The abstract of the patent application describes a method of indirectly querying models to determine their capabilities using structured model input that may include natural language input from users. The output of the model is then evaluated to estimate or determine the capability possessed by the model.

  • Explanation of the innovation:

- Indirect querying of models to assess capabilities - Structured model input including natural language input - Evaluation of model output to determine capability

  • Potential applications of this technology:

- Natural language processing - Machine learning - Artificial intelligence

  • Problems solved by this technology:

- Efficient evaluation of model capabilities - Improved utilization of models - Enhanced understanding of model performance

  • Benefits of this technology:

- Better utilization of models - Enhanced model evaluation - Improved decision-making based on model capabilities

  • Potential commercial applications of this technology:

- Chatbots - Virtual assistants - Data analysis tools

  • Possible prior art:

- Previous methods of model evaluation - Existing natural language processing techniques

Questions:

1. How does this method of indirect querying differ from direct querying of models? - The method of indirect querying involves structured model input, including natural language input, to evaluate model capabilities, while direct querying typically involves querying the model directly with specific questions or commands.
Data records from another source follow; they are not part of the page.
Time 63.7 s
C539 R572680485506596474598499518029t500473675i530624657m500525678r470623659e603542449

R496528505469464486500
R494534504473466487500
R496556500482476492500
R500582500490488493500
2. What are the potential limitations of using natural language input for evaluating model capabilities? - Natural language input may introduce ambiguity or noise in the evaluation process, leading to potential inaccuracies in determining model capabilities.
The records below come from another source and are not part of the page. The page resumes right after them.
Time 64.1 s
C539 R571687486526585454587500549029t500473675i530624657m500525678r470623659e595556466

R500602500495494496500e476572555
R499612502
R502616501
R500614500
Original Abstract Submitted

The indirect querying of models to determine capabilities possessed by the model. Such indirect queries take the form of model input that potentially includes a natural language input user data. Such model input is structured such that the output of the model is either not natural language at all, or else is natural language that is not semantically responsive to the natural language input. Nevertheless, the output is evaluated to estimate or determine the capability possessed by the model. Thus, models may be more fully utilized to their better potential.